- Norwegian VHS cover art
- Directed by: Fernando Di Leo
- Screenplay by: Fernando Di Leo
- Story by: Fernando Di Leo
- Starring: Henry Silva; Edmund Purdom; Alberto Colajanni; Franco Giogene;
- Cinematography: Roberto Gerardi
- Edited by: Amedeo Giomini
- Music by: Franco Campanino [it]
- Production company: Robur Film
- Release date: 1985;
- Running time: 86 minutes
- Country: Italy

= Killer vs. Killers =

Killer vs. Killers (Killer contro killer) is a 1985 Italian film directed and written by Fernando Di Leo.
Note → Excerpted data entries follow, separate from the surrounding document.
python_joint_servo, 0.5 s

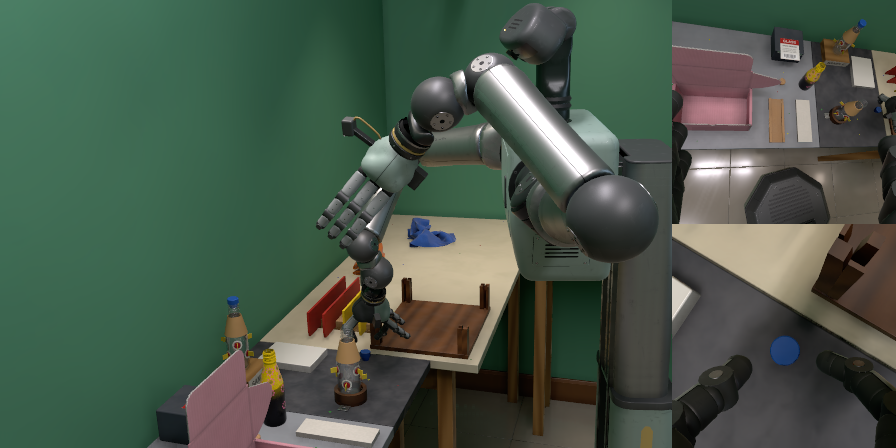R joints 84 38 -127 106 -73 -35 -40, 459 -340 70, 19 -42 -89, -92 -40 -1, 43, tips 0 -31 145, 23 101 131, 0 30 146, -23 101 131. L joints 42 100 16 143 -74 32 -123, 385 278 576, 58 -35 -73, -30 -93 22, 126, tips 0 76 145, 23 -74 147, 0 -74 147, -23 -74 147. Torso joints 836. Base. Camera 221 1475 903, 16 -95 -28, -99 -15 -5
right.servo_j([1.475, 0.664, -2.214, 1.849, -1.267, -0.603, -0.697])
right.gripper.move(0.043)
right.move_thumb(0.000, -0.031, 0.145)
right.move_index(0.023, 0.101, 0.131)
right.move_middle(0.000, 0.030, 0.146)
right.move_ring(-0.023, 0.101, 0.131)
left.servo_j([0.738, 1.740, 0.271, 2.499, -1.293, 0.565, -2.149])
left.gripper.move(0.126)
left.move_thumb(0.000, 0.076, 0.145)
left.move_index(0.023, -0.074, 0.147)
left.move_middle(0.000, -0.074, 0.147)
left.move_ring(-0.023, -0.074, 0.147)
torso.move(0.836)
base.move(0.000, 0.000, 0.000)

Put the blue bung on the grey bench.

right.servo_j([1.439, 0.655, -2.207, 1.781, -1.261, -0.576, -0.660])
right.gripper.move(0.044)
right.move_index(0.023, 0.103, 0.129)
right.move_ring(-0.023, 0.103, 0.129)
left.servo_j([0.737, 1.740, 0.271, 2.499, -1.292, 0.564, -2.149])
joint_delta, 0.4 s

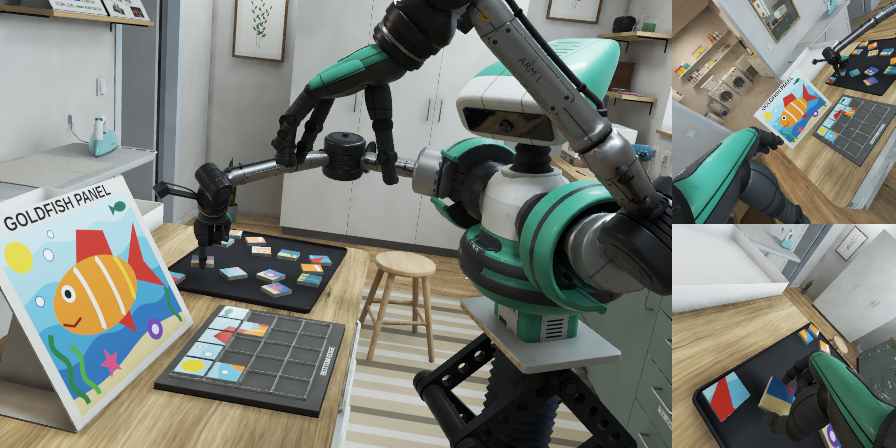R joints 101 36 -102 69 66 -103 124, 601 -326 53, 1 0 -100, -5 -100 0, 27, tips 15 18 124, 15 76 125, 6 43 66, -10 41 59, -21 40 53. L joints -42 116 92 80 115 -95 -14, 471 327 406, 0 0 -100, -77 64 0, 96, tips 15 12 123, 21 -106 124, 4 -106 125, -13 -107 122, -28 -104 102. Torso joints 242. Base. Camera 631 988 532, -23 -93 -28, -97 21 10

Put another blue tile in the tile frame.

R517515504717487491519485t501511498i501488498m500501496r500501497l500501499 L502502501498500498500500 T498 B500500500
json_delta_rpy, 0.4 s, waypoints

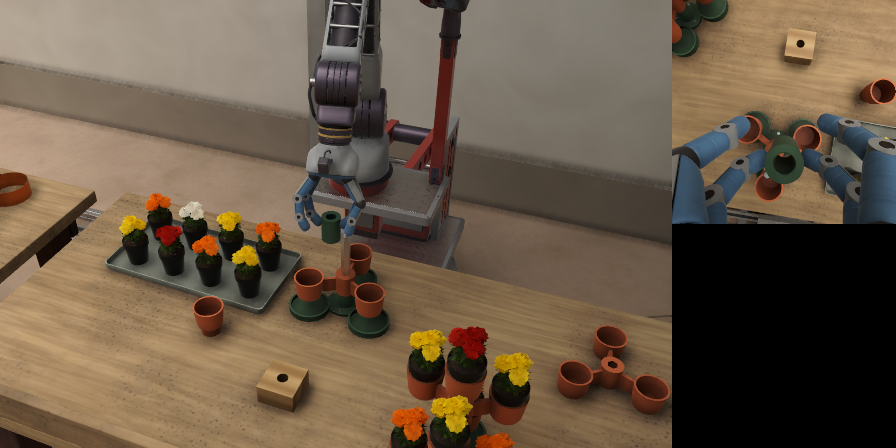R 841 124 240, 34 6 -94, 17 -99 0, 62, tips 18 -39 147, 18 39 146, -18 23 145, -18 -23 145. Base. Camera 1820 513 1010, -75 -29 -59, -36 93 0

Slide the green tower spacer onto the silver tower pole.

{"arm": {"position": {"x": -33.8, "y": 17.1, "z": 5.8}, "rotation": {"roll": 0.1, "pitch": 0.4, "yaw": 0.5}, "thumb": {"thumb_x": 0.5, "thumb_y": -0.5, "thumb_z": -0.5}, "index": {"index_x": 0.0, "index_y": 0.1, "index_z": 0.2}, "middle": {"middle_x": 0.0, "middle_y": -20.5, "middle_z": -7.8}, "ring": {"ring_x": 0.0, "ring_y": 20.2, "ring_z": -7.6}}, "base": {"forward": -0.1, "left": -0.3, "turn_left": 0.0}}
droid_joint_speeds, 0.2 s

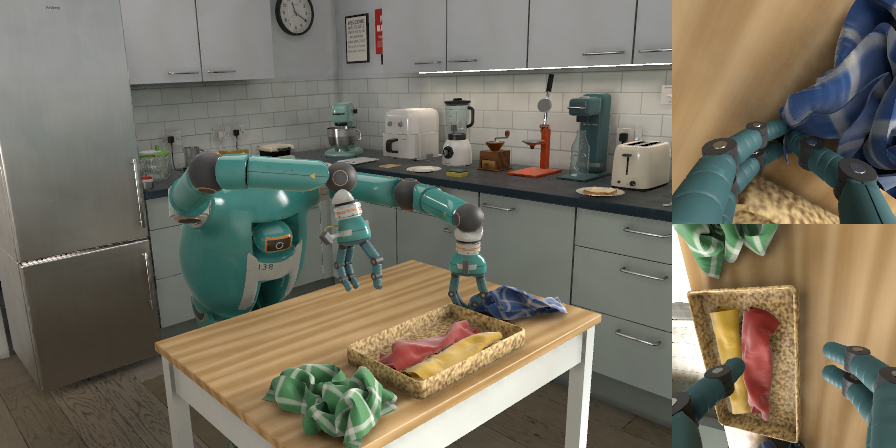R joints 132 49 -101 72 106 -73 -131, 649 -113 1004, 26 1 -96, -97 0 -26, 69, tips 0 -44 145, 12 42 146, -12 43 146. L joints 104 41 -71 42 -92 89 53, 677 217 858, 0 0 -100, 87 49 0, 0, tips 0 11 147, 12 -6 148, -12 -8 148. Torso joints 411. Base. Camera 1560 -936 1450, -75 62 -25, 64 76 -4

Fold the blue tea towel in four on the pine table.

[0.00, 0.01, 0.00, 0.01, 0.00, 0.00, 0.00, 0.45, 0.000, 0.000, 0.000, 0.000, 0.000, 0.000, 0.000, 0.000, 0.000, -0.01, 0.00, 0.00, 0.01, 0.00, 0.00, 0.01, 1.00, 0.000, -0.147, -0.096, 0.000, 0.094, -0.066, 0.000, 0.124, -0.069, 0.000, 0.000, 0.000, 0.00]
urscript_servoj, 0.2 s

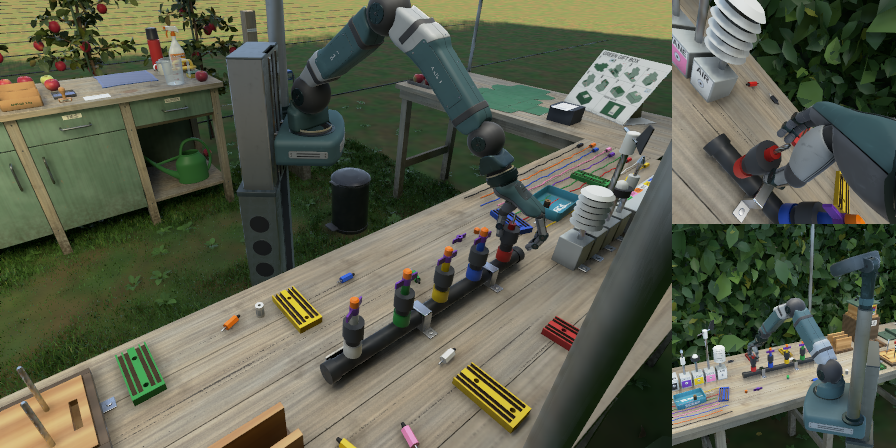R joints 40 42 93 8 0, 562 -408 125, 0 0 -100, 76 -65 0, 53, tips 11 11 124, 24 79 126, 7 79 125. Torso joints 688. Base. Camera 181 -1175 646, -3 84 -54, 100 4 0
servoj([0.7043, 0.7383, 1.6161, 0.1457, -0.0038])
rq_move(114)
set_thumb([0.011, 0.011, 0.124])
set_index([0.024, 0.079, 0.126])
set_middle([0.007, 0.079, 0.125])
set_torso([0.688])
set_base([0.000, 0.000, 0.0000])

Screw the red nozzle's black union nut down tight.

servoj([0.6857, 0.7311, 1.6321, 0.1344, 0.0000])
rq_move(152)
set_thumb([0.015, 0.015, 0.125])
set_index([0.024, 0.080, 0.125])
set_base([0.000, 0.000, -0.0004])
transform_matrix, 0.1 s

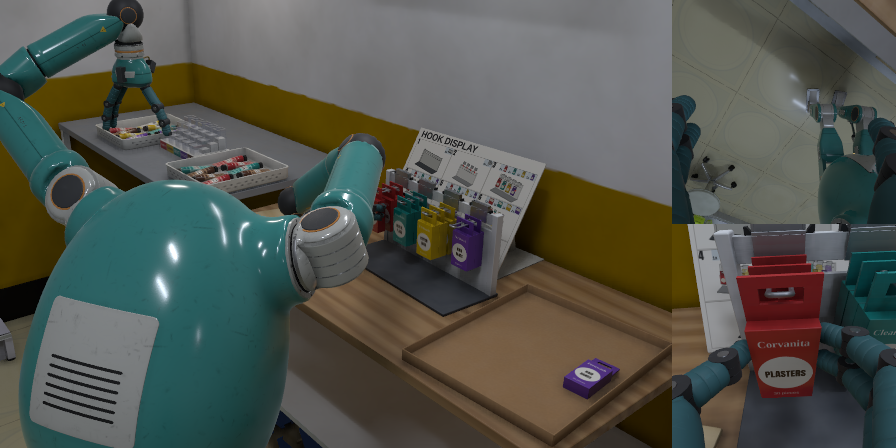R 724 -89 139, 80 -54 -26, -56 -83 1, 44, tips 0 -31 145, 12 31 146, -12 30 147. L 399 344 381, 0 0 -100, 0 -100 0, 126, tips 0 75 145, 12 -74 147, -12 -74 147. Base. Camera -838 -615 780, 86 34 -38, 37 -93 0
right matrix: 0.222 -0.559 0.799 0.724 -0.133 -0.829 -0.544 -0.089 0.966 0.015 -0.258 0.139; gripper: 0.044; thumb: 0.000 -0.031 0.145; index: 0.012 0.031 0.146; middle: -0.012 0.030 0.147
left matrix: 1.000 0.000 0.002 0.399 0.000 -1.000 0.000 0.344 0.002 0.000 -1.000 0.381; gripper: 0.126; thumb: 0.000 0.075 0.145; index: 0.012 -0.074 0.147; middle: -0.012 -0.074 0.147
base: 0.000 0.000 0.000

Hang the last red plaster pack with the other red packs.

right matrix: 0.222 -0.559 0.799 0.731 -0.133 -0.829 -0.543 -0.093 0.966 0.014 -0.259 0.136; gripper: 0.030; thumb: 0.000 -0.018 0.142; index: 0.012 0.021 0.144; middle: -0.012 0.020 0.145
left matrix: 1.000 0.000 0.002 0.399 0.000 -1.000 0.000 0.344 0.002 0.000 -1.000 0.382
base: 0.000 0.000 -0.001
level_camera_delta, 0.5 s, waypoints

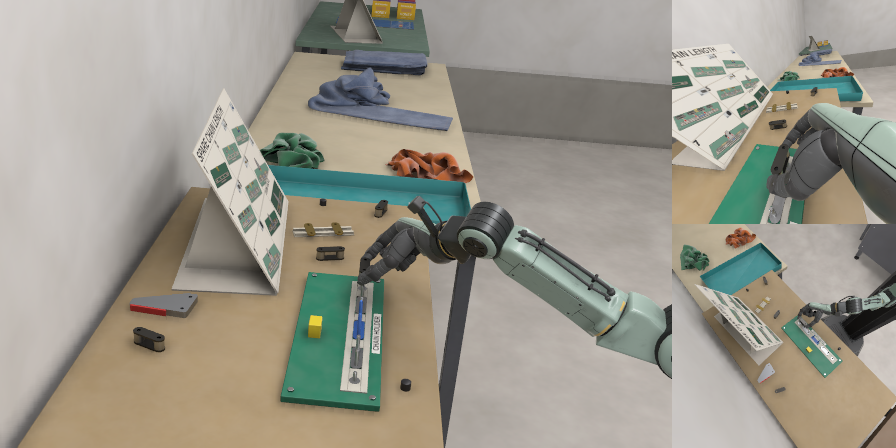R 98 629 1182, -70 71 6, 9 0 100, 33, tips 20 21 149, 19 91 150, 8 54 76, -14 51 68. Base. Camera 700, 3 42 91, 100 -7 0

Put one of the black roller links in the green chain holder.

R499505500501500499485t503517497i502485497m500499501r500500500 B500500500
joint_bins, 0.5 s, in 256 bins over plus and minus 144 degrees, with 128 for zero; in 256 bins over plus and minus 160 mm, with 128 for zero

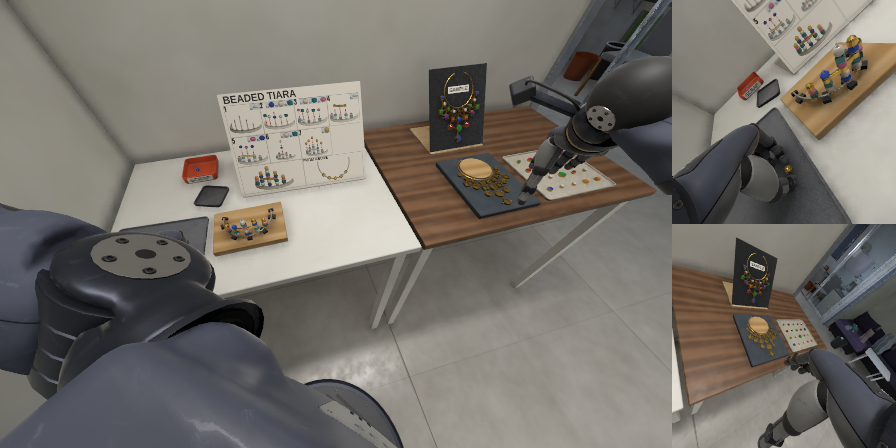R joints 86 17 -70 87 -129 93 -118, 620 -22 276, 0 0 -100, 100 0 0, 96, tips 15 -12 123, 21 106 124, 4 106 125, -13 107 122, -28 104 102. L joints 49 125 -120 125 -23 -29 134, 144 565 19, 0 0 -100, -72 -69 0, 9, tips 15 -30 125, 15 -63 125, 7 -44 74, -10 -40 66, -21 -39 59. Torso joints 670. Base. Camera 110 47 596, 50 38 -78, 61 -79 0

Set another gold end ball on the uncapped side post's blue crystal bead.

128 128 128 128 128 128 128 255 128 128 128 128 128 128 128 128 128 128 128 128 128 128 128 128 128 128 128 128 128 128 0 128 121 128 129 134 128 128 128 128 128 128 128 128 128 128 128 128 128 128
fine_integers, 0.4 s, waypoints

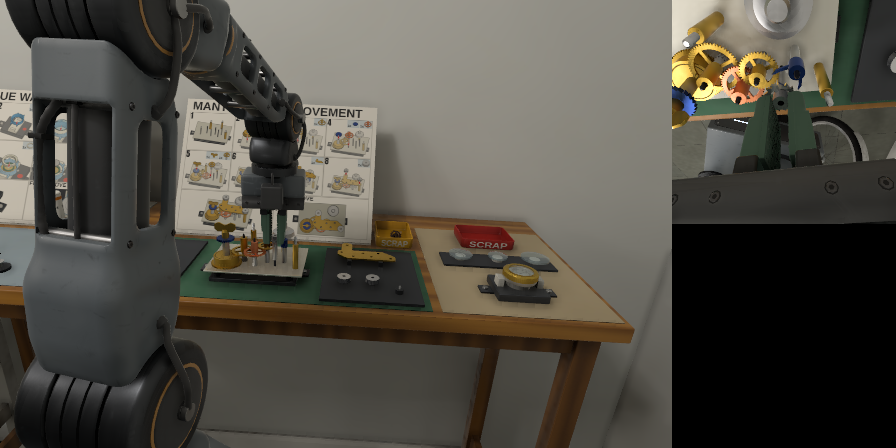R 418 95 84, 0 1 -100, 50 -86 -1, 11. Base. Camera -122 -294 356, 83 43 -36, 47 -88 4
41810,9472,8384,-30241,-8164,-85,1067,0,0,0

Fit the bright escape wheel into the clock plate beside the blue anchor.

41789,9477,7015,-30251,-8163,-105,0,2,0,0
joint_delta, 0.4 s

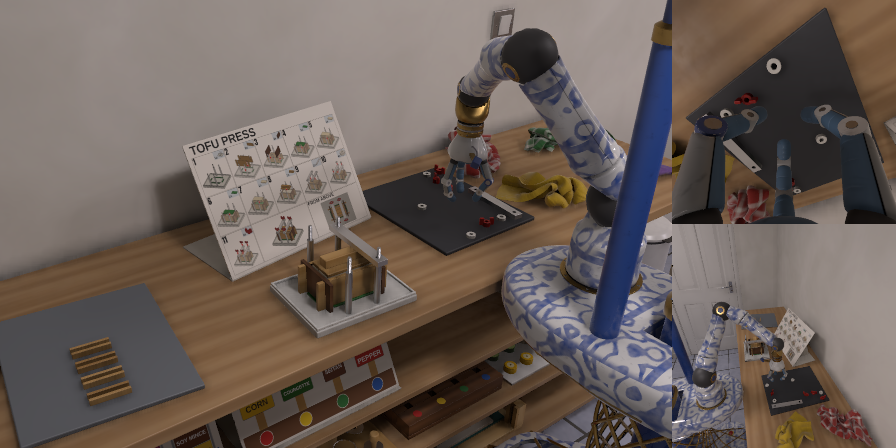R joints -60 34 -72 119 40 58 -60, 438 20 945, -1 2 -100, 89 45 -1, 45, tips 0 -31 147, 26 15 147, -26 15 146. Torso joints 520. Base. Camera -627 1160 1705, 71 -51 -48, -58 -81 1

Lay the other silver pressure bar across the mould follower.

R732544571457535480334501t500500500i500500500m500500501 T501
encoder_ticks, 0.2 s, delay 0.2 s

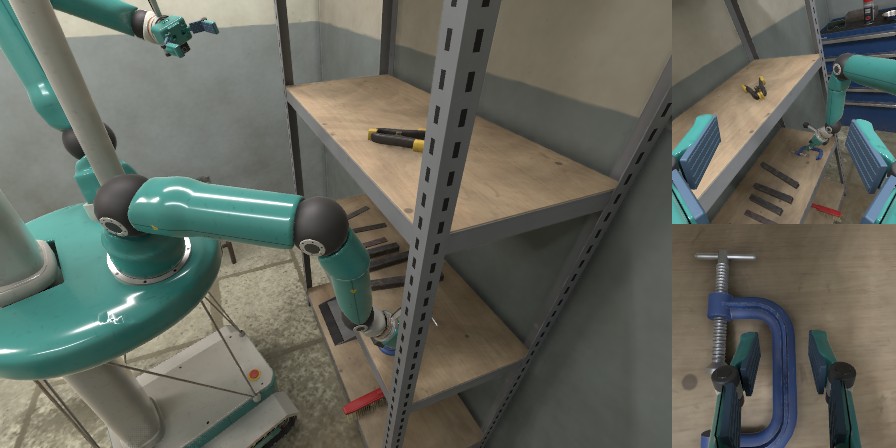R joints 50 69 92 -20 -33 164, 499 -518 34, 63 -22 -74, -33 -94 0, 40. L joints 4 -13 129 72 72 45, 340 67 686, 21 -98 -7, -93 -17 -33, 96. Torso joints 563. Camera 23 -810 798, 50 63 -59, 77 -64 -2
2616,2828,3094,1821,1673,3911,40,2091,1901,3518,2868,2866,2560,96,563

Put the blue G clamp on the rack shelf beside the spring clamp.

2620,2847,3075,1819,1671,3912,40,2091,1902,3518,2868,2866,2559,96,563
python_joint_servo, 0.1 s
Initially planned as a remake of The Asphalt Jungle (1950), the film changed production and only bore small references to the 1950 film. The film was not released theatrically in Italy, and was initially distributed on home video in Switzerland and Norway. It was Di Leo's final work in film.

==Cast==
- Henry Silva as Sterling
- Edmund Purdom as His Excellency
- Albert Janni as Ferrari
- Franco Diogene as Burton
- Fernando Cerulli as Jaffe
- Dalila Di Lazzaro as Cherry

==Production==
The film was initially announced in 1983 as Killer e Killers (lit. 'Killer and Killers') by producer Ettore Spagnuolo, with production set to begin in February 1984. It was initially conceived as a remake of The Asphalt Jungle (1950) with director and screenwriter Fernando Di Leo hoping to cast Charles Bronson and Omar Sharif, while ultimately casting Henry Silva and Harrison Muller Jr. who he had worked with on The Violent Breed (1984).

This production did not proceed. Later, the film, now titled Killer vs. Killers, was restarted by the small Rome-based film company called Robur Film. Filming began on September 24, 1984 and was shot in Rome and Monte Carlo. Muller's role was replaced by Mario Colajanni, who was a former singer and the legal representative for Robur Film. He is billed as Albert Janni. Some references to The Asphalt Jungle remain in the film with characters named Jaffe and Sterling.

While trade papers reported the film being completed by November 1985, Robur Films ceded the rights to the film in April 1985.

==Release==
Killer vs. Killers was never released theatrically in Italy. It was released in 1985. The film was sold abroad, being released on home video in Switzerland on the Cinelux label as Commando di morte while its opening credits gave it the title of Death Commando. It was also released in Norway as Killer vs Killer on the Video Activ label.

Di Leo spoke about the film later, saying, "It's a shame because I had a good story. But it was hell. The film was delayed; it was almost cancelled," and that "the film was poorly distributed. No one saw it. I came out of it sick, exhausted, with zero morale and with the desire to stop making films." Killer vs. Killers was Fernando Di Leo's final film. In a 1988 interview, he said that "The producers no longer have the slightest idea. They are just making reheated stuff. I don't want to prostitute myself to continue making films."

Following a 2004 retrospective series of screenings of Di Leo's films at the Venice Film Festival, there were several DVD releases of his films, including Killer contro killer as Killer vs. Killers.